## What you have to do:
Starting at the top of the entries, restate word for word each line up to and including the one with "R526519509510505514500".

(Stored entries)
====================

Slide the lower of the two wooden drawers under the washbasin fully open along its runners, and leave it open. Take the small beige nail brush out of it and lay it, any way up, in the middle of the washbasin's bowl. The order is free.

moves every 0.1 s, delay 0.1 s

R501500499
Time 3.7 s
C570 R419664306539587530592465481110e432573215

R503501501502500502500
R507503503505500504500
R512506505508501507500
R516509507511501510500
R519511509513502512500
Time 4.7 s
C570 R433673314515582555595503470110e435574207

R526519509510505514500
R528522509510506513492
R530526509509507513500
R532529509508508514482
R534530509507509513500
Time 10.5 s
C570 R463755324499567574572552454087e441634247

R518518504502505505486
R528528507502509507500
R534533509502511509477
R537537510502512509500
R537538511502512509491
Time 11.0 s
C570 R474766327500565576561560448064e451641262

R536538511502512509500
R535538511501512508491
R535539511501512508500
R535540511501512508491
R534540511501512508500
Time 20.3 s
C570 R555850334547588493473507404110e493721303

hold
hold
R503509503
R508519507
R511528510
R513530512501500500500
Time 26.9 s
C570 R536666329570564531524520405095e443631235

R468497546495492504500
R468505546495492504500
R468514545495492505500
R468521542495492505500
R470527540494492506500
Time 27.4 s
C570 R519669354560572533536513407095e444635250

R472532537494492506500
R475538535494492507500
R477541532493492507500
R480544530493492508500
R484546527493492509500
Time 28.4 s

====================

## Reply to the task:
Slide the lower of the two wooden drawers under the washbasin fully open along its runners, and leave it open. Take the small beige nail brush out of it and lay it, any way up, in the middle of the washbasin's bowl. The order is free.

moves every 0.1 s, delay 0.1 s

R501500499
Time 3.7 s
C570 R419664306539587530592465481110e432573215

R503501501502500502500
R507503503505500504500
R512506505508501507500
R516509507511501510500
R519511509513502512500
Time 4.7 s
C570 R433673314515582555595503470110e435574207

R526519509510505514500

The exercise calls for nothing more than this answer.